In SOA environments, services are designed to be reusable, but we often find that data access has been implemented in the same way it always has, using the familiar, tightly coupled method. Data access code is built into each service that requires access to the database.

Building data access dependencies into services produces the following bad side effects:

  • It forces your business logic experts to become data access experts.
  • It results in complicated deployment scenarios that are hard to maintain.
  • It reduces scalability and performance.

Suppose that you discover a tip that will speed up the performance of a service you've been developing. The next day, you go into work and implement that change in your service. With careful testing, you realize that the change has improved the response time of your service by 100 percent and allowed it to scale to many more users.

This is a great benefit for your service, but can you implement the same tip in the thousands of other services that are deployed in your company? Achieving business agility, the real value of SOA, becomes more difficult when you have to modify many services to achieve the same goal across the board.

Tip #3: Design and tune for performance.

Although some of these tips also apply to your data access code in SOA environments, here are a few that are particularly important for this type of architecture:

  • Reusable services imply multiple users making many connections -- the perfect scenario for connection pooling. Any service with many users that is called often will fail to perform adequately without connection pooling.
  • Reusable services imply that the same statements are executed multiple times -- the perfect scenario for using statement pooling.
  • Be aware that each service that accesses the DSL may have different requirements. For example, one service may retrieve large objects and require tuning for this use, whereas another may load bulk data into tables and require a different tuning approach. Therefore, it's important for your database driver to be tunable.

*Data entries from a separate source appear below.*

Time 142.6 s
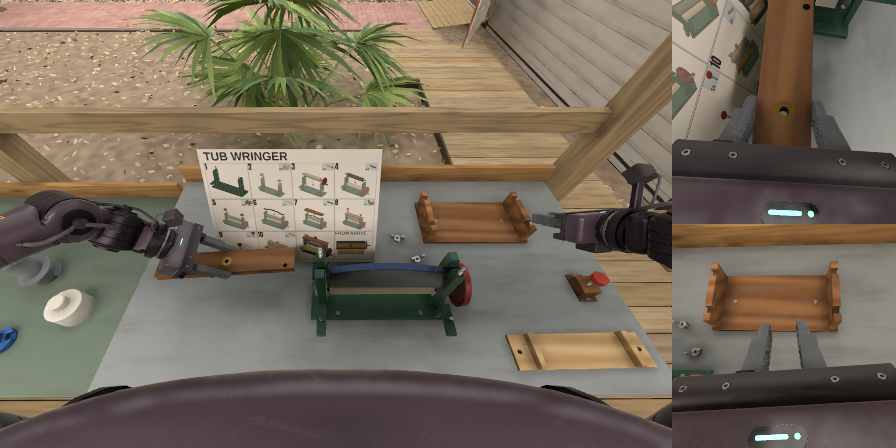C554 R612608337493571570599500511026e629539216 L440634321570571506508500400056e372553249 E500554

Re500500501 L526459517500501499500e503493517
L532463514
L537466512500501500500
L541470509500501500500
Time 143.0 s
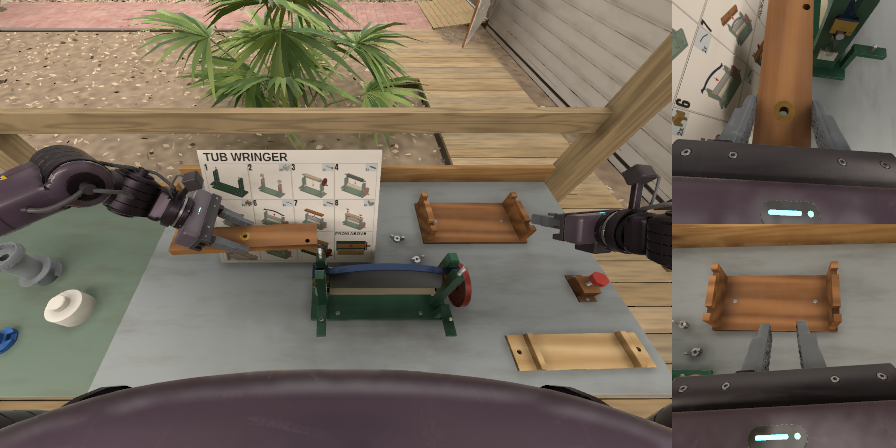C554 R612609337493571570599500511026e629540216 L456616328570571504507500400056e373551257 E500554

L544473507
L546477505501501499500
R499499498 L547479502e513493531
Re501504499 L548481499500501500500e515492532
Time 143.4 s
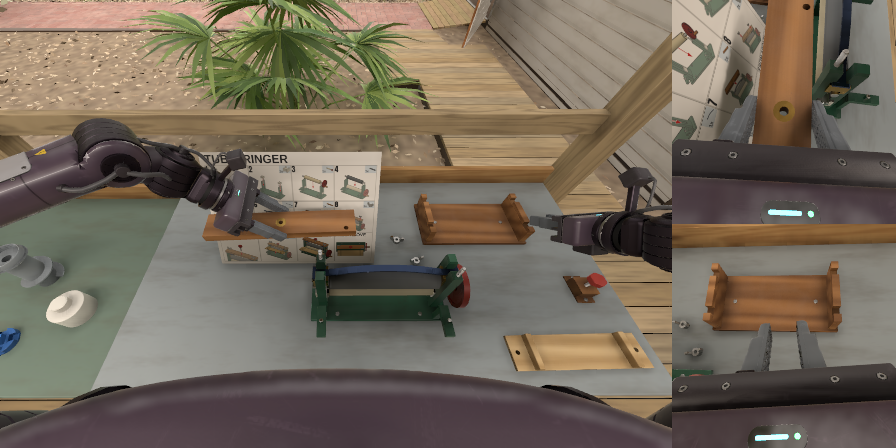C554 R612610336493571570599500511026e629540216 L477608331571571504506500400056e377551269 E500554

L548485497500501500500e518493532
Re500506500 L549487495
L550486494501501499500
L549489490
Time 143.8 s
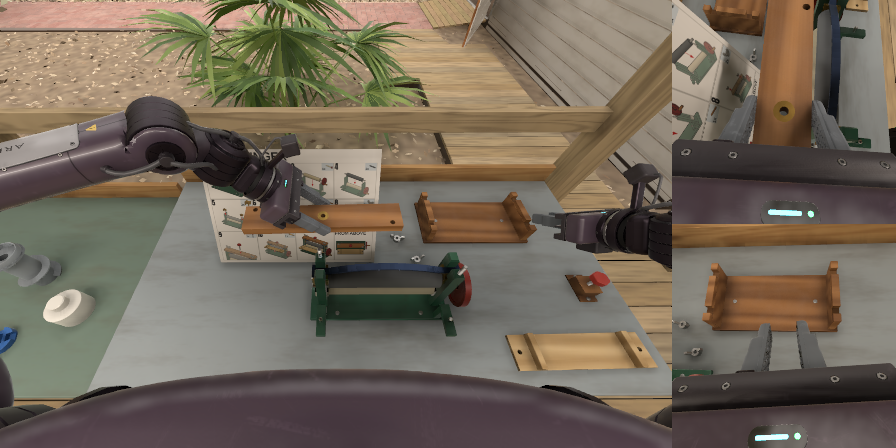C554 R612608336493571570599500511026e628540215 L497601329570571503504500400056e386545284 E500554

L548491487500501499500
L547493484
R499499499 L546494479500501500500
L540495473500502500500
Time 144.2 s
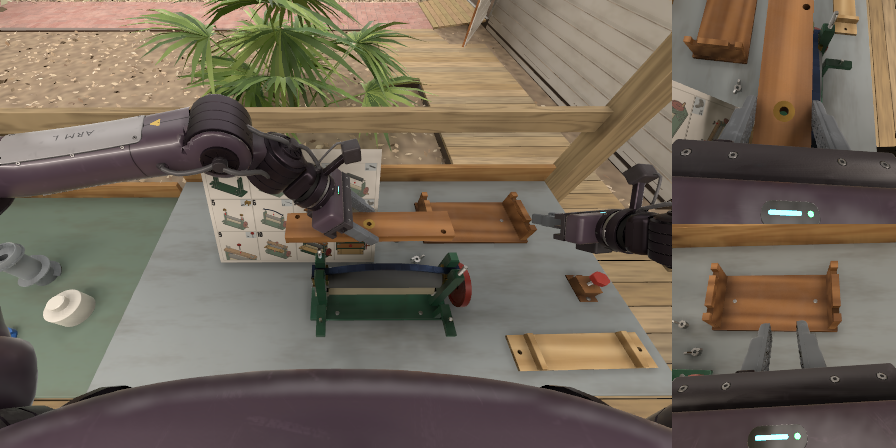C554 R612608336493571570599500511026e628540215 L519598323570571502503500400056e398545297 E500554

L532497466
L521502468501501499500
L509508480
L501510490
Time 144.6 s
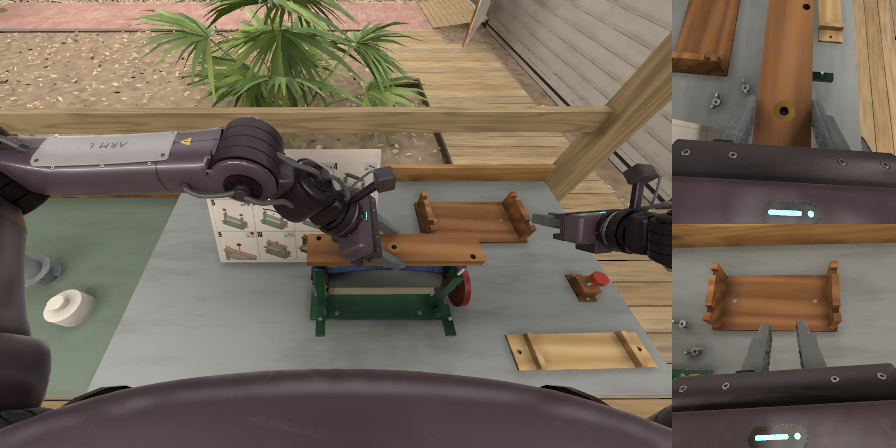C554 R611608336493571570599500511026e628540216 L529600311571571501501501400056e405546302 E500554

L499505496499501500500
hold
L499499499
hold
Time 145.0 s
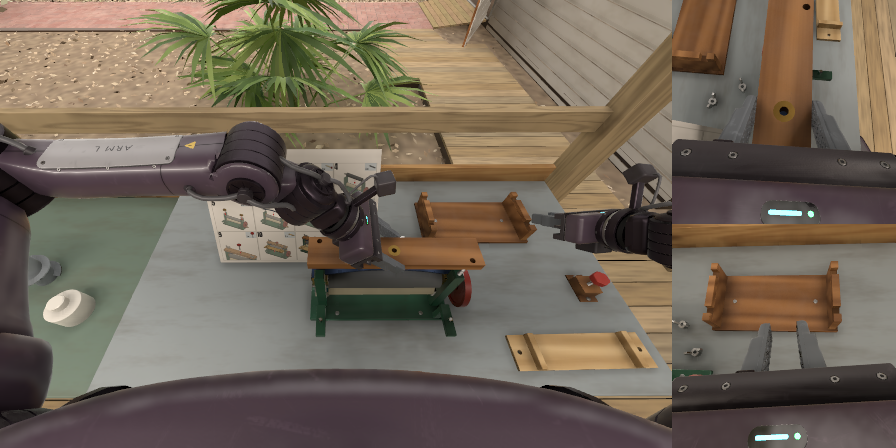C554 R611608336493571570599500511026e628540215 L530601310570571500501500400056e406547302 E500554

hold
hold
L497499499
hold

Tip #4: Consider data integration.

Most companies start implementing SOA slowly, designing simple services that do simple things. For example, the scope of a first effort may be to design a service that looks up an order using an order ID. As developers become more comfortable with SOA, they design services that are more complex. For example, a service that handles the following workflow requires access to different data sources:

  • Retrieves an incoming Electronic Data Interchange (EDI) order
  • Validates client information stored in a database
  • Retrieves the customer number from the database
  • Submits an order to a DB2 database using the customer number
  • Sends a receipt to the client using EDI

Sequentially processing all the data involved in these steps can involve tremendous overhead. Comparisons of or conversions between data in different formats requires code to marshal the data from one format to another. Typically, this code changes the data from the XML data model to the relational data model and vice versa.

Eventually, all data used by the service is marshaled to the XML format to create an XML response to a Web Service call. Retrieving all this data from disparate sources can require many network round trips and multiple transformation layers to marshal the data.

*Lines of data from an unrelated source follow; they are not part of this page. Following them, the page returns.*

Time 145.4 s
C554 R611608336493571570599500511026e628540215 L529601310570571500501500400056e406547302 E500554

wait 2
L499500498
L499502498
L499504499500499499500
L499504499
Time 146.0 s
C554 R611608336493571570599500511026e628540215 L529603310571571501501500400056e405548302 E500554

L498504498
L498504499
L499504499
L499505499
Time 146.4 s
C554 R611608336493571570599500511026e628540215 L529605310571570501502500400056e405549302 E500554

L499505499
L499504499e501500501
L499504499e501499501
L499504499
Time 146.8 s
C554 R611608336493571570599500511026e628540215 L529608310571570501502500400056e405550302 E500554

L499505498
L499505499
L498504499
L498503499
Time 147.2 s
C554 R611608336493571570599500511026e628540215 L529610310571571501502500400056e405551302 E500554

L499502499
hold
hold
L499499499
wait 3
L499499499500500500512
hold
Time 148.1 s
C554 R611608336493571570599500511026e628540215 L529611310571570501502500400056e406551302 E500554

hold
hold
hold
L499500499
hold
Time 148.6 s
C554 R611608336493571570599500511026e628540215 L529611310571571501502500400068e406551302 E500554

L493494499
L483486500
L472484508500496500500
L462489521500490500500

Let's think about this differently. Most SOA architectures use XML-based requests and responses. XQuery is a query language for XML. Some XQuery products allow you to query data from XML documents or any data source that can be viewed as XML such as relational databases. With this type of solution, you can query almost any data source as though it were XML, regardless of how the data is physically stored.

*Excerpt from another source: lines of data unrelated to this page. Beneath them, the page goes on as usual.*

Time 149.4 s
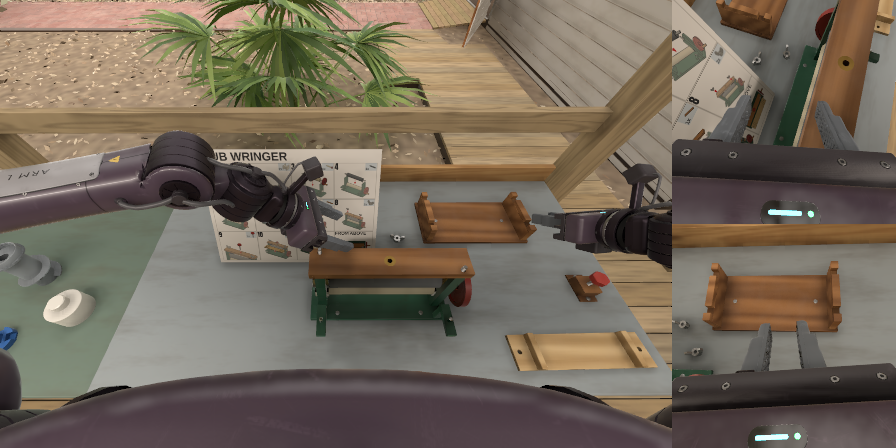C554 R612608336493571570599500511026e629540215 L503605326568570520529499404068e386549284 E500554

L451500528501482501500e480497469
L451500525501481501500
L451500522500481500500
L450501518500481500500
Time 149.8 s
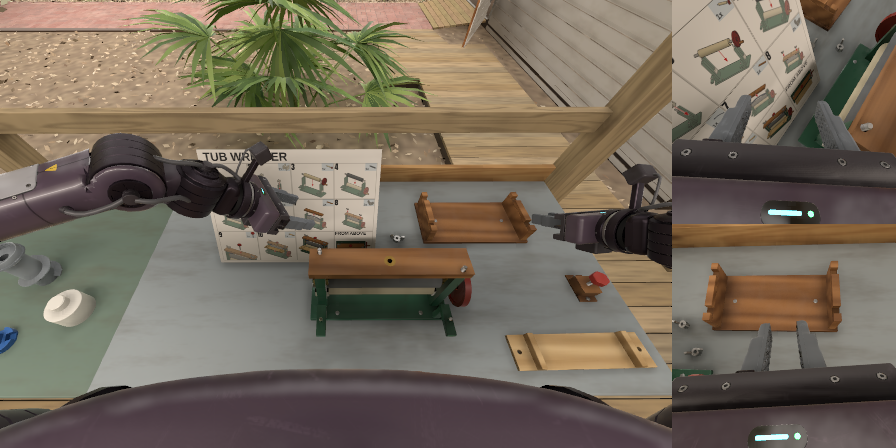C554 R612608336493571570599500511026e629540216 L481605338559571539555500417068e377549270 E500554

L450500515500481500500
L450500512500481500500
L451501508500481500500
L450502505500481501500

Just as SQL is a relational query language and Java is an object-oriented programming language, XQuery is often thought of as a native XML programming language. At the time of this writing, XQuery 1.0 is a recommended specification of the W3C that you can find at www.w3.org/TR/xquery/.

The XQuery API for Java (XQJ) is designed to support the XQuery language, just as the ODBC, JDBC, and ADO.NET APIs support the SQL query language. The XQJ standard (JSR 225) is being developed under the Java Community Process that you can find at www.jcp.org/en/jsr/detail?id=225.2.